Tout à coup il se leva et poussa un sourd aboiement. La tête haute, le jarret tendu, il braquait son œil grand ouvert dans la direction de Noyal. Henriette suivit ce regard et devint pâle. Sur la route de Noyal, quatre cavaliers s’avançaient. Henriette avait reconnu l’uniforme redouté des soldats de la république.

Elle se dressa sur ses jambes tremblantes, et prit à toute course le chemin du château. César s’arrêta un instant sur le tertre pour lancer un aboiement menaçant, auquel répondit la voix lointaine d’un fort limier qui suivait les soldats, tenu en laisse par l’un d’entre eux.

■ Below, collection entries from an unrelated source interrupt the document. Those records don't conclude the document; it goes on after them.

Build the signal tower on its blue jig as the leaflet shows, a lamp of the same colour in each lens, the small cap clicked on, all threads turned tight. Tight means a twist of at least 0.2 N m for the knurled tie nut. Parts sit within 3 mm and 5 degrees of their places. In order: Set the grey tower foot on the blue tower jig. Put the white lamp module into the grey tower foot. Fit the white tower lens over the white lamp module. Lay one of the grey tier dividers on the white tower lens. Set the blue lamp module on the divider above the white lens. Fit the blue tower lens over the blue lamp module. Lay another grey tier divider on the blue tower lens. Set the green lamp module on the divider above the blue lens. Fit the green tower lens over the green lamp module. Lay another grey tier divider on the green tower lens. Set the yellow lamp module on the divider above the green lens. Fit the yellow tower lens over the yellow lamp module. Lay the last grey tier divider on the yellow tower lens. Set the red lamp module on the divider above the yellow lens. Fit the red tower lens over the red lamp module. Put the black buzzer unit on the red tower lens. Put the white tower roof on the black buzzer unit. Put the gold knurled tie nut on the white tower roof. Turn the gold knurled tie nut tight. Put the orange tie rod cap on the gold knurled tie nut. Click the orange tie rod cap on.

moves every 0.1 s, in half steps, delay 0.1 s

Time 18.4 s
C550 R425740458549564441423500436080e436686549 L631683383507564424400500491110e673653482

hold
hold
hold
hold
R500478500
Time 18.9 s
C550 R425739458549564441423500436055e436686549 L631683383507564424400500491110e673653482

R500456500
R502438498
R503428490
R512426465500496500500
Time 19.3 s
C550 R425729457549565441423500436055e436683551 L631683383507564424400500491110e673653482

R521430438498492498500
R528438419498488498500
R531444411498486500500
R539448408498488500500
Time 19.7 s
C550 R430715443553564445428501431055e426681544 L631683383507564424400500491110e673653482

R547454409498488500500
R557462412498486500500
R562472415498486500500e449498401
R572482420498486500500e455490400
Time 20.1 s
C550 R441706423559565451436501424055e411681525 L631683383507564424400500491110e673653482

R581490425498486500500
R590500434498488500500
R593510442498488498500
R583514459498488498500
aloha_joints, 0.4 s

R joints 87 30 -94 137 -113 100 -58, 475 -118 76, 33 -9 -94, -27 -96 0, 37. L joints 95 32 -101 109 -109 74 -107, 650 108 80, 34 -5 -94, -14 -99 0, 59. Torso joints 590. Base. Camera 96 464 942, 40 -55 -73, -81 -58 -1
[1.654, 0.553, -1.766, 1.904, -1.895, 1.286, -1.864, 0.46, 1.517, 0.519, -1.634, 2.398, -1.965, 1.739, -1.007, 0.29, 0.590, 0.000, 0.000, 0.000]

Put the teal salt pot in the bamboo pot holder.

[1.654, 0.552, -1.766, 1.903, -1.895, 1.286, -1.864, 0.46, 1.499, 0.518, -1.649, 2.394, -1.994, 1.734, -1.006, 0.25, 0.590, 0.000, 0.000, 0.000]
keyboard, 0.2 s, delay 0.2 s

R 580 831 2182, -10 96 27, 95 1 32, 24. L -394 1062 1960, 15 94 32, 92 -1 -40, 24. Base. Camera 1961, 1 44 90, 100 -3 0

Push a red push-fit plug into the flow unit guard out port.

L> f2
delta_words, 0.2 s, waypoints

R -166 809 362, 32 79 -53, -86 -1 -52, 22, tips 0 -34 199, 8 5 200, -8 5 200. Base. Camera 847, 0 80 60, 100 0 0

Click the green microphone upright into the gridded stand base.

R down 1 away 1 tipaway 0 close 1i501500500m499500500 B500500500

À Kerhoat, comme dans presque tous les anciens châteaux, il y avait de sûres et impénétrables cachettes. Henriette devança les soldats d’un quart d’heure, ce qui lui donna le temps de vaincre les scrupules de son aïeul. Le vieillard consentit enfin à se mettre à couvert dans une chambre secrète, après avoir toutefois ceint son épée de bataille et passé à son cou le cordon des ordres du roi, pour le cas où l’on viendrait à découvrir sa retraite. Ces fiers débris de la gloire française n’aimaient point à mourir en négligé.

César se coucha en travers de la cachette.

Quelques minutes après, trois soldats et un délégué du district de Rennes se présentèrent à la porte du château. Lapierre, qui n’était point averti, ouvrit, et fut immédiatement fait prisonnier.

— Où est ton maître ? demanda le délégué.